Изменить размер шрифта - +
Иной раз устанешь на работе, еле ноги волочишь, а представишь себе лицо жены, представишь, как она ждёт тебя, и заторопишься, и в мыслях у тебя одно — скорей бы вернуться в чистый, светлый уголок, в свою семью.

И всё же раза два-три в месяц не вредно пошататься вечерком по городу, как бывало раньше, до женитьбы.

— У тебя такой сияющий вид!.. Значит, ликуешь по случаю отъезда жены?.. — Кэнкити при этом так пристально на него посмотрел.

Он не стал отрицать, что рад своему одиночеству.

А Кэнкити: «Мне не совсем понятно».

В самом деле, где ему, холостяку, понять!

И всё-таки он, Иноки, нагнулся к нему и стал объяснять:

— Понимаешь, иной раз хочется забыть, что ты «муж», «отец», — хочется быть мужчиной. Понимаешь, мужчиной!

Но Кэнкити, кажется, не совсем понял его теорию насчёт «мужей» и «мужчин». Правда, он сказал: «Ах, вот оно что!..» Но лицо его при этом ничего не выражало, он смотрел каким-то отсутствующим взглядом и рассеянно разрывал стручки фасоли.

 

 

До женитьбы Иноки понятия не имел, что в каждом женатом мужчине живут три разных человека — муж, отец и мужчина, а в каждой замужней женщине — жена, мать и женщина и что счастье семьи и согласие между супругами порой зависят от того, какое начало возьмёт верх в каждом из них: в мужчине — муж или мужчина, в женщине — женщина или мать.

Впрочем, к чему эти холодные рассуждения?

Дадим лучше возможность Иноки, пока он шагает по Юракуте, вспомнить свою супружескую жизнь с самого первого дня.

Свадьбу сыграли в клубе Мита.
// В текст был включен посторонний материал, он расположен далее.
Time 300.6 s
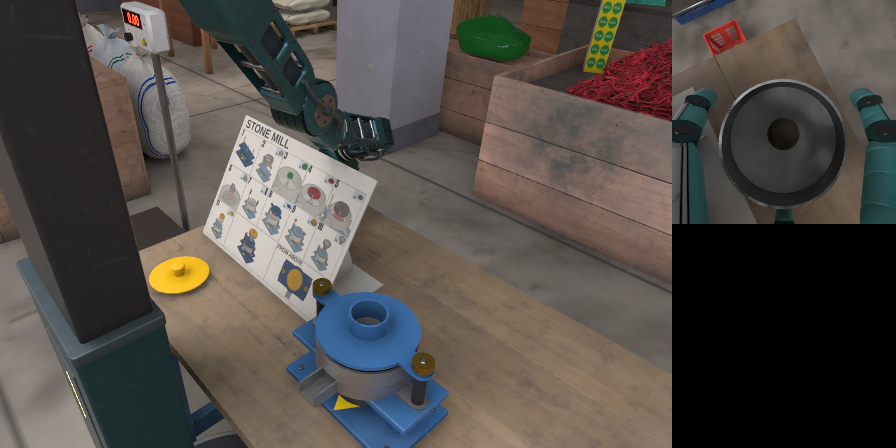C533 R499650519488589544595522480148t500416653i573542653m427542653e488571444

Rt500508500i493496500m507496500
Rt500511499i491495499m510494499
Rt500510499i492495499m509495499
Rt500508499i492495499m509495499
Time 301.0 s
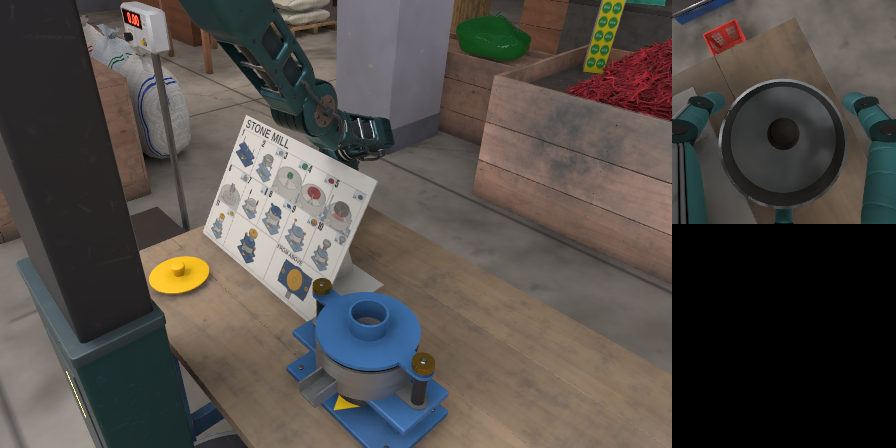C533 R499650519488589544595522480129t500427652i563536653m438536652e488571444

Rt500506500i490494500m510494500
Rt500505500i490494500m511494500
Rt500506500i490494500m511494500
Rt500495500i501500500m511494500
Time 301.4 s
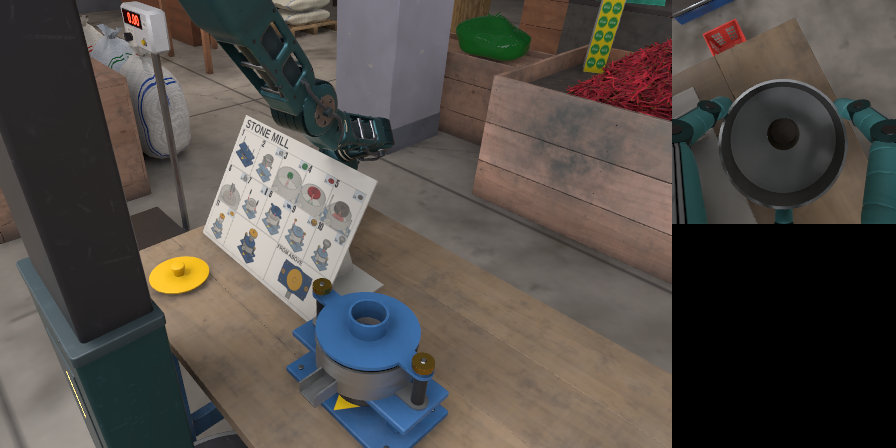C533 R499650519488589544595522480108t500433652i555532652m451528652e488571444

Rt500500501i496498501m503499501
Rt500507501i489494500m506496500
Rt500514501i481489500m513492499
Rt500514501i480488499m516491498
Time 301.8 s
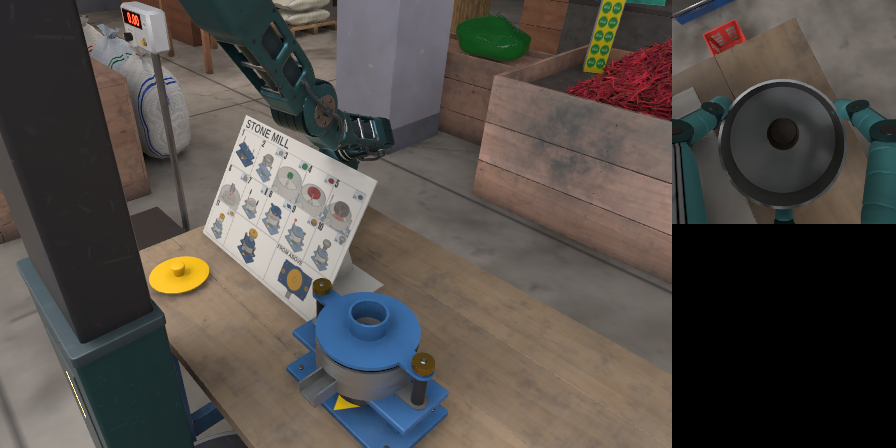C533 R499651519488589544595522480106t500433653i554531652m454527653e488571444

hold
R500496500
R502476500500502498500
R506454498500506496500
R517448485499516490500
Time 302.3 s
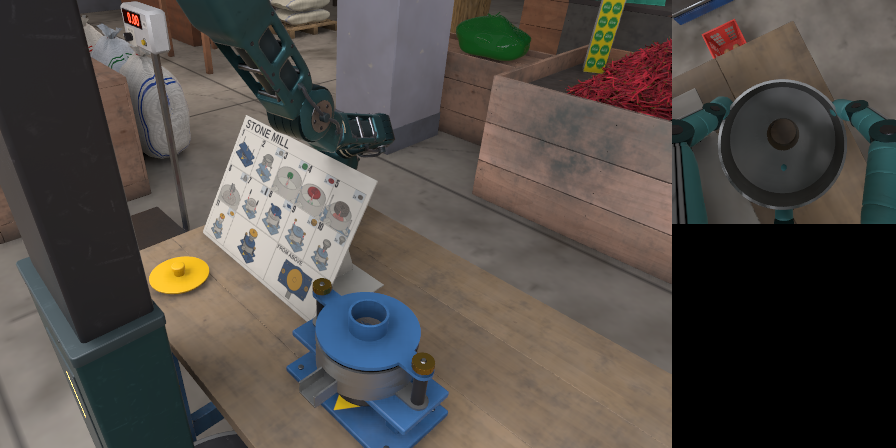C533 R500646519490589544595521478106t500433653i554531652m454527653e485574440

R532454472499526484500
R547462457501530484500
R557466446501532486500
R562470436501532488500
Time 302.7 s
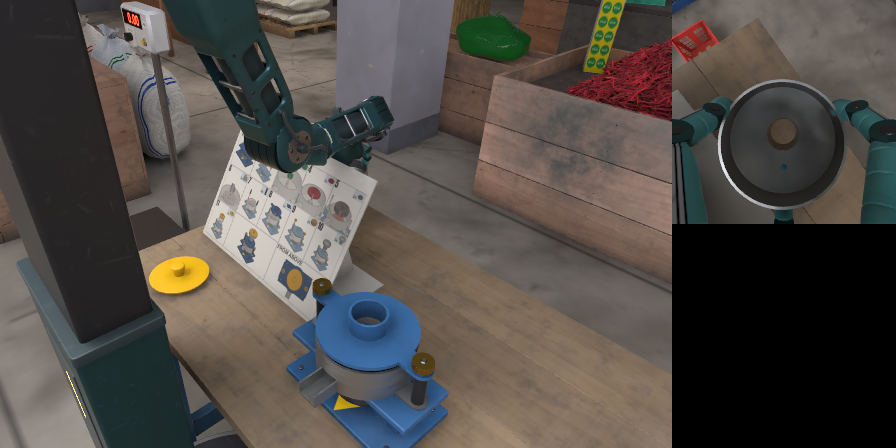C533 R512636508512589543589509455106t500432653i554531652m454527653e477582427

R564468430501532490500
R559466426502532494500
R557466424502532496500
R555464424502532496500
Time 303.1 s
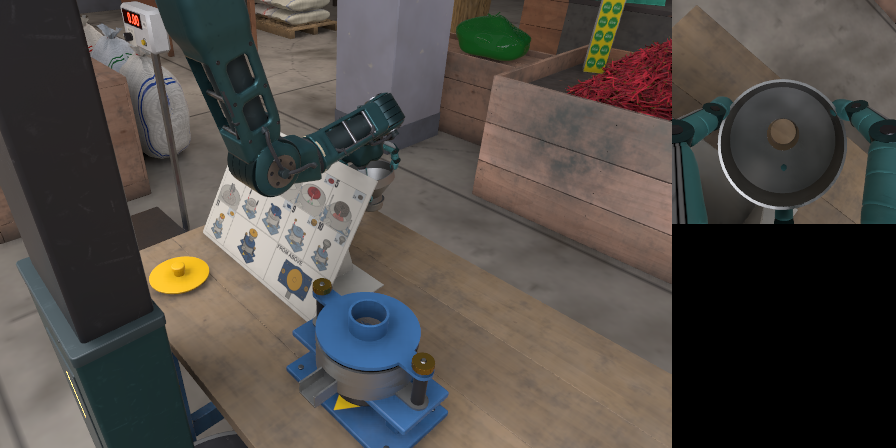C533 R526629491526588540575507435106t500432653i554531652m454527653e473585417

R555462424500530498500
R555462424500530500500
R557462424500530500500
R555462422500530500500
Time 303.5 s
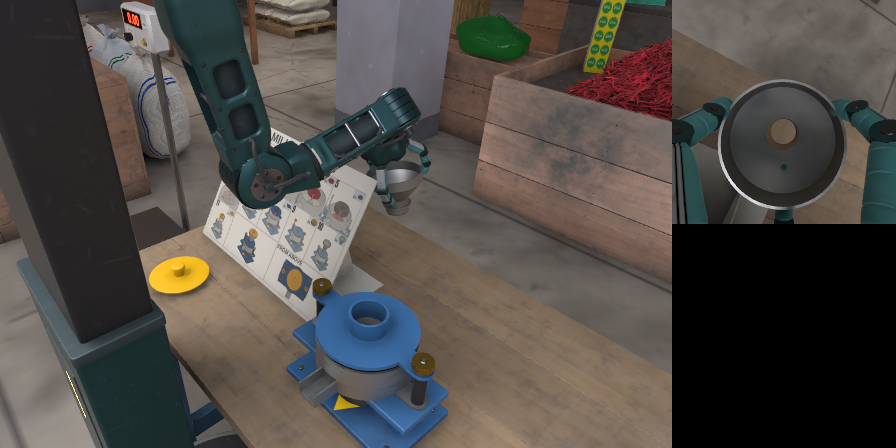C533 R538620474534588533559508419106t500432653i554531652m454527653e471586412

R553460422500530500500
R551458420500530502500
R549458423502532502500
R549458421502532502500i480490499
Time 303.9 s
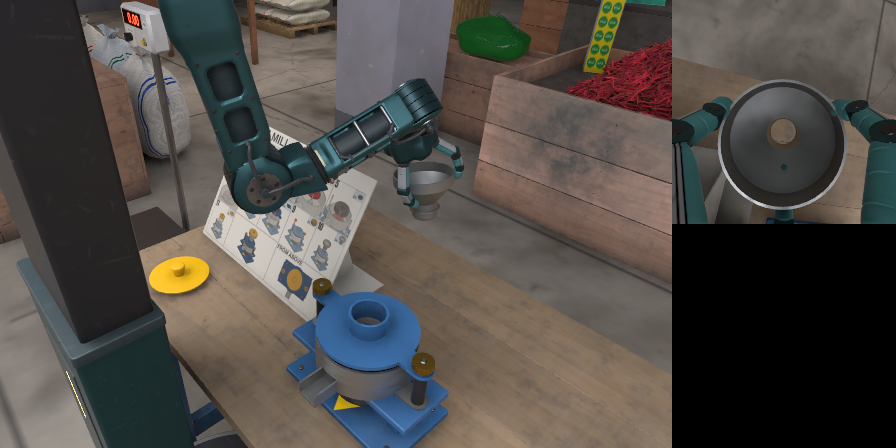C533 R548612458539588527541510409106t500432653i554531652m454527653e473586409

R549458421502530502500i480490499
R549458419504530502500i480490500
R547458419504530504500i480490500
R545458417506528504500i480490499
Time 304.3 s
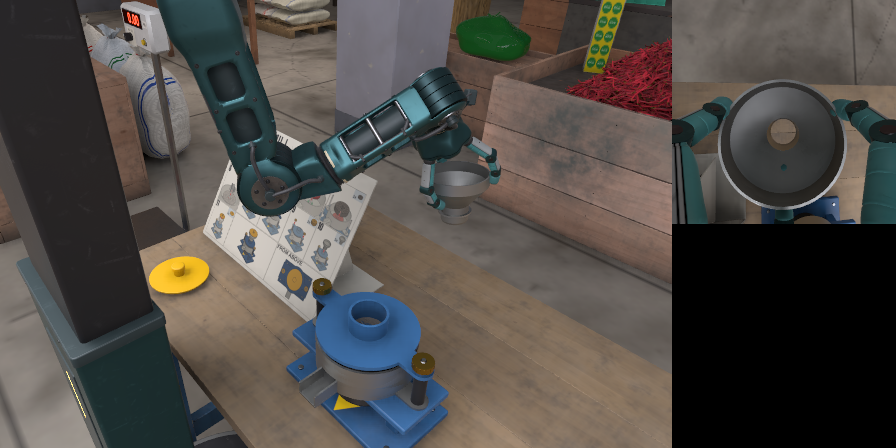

Иноки, как сейчас, помнит себя в чёрном костюме. Тосико — в белом подвенечном платье. Вот они стоят под яркой хрустальной люстрой, кругом гости, из-за стола поднимается сват, профессор Саэки, и предлагает выпить за молодых. Они переглядываются, и Тосико краснеет от смущения. Он смотрит на Тосико и видит, что лицо у неё нежное, как молодой виноград.

Потом родственники проводили их на вокзал, и они, как полагается, уехали в свадебное путешествие.

Той же ночью они прибыли в Хаконэ и поселились в гостинице «Гора». Там было тихо и безлюдно — сезон давно кончился. С гор тянуло холодом. Стоя у окна, Иноки смотрел на звёздное небо. Тосико принимала ванну. Из ванной доносился плеск воды. И в эту же минуту Иноки охватила радость — для него началась новая жизнь.

Дверь ванной бесшумно отворилась. Тосико вошла в голубой ночной рубашке, на ходу вытирая полотенцем шею. Чёрные мокрые волосы жены, белизна её обнажённых рук и плеч взволновали Иноки. Он едва владел собой.

Тосико растерянно улыбалась.

— Это не страшно… правда?.. — голос у неё дрожал.

— Нет, нет милая… не бойся…

Иноки смял окурок и шагнул ей навстречу.

… Проснулся он под утро. За окном чуть брезжил рассвет. Полусонным взглядом Иноки окинул соседнюю кровать. Она оказалась пустой. Постель тщательно застлана. Неужели Тосико с ним нет? Но тут Иноки вспомнил, что он женат, и, успокоенный этой мыслью, опять погрузился в глубокий сон.

Когда он снова открыл глаза, комната была полна солнцем. Тосико в европейском платье сидела в углу дивана и, наклонив голову набок, писала открытку.

— Давно встала?

— Давно… — Она поднялась с дивана. — И тебе, думаю, пора.

На соседней кровати Иноки увидел аккуратно разложенные брюки, рубашку, бельё, носки. Тосико улыбнулась.

— Это всё для тебя. Только сначала надо помыться. Сейчас я приготовлю тебе ванну.

Иноки с удивлением прислушивался и присматривался к тому, сколько внимания и ласки уделяла ему молодая жена в их первое утро. Он не мог этому нарадоваться.

Тосико держалась так, словно роль жены была для неё не нова, — это поразило Иноки.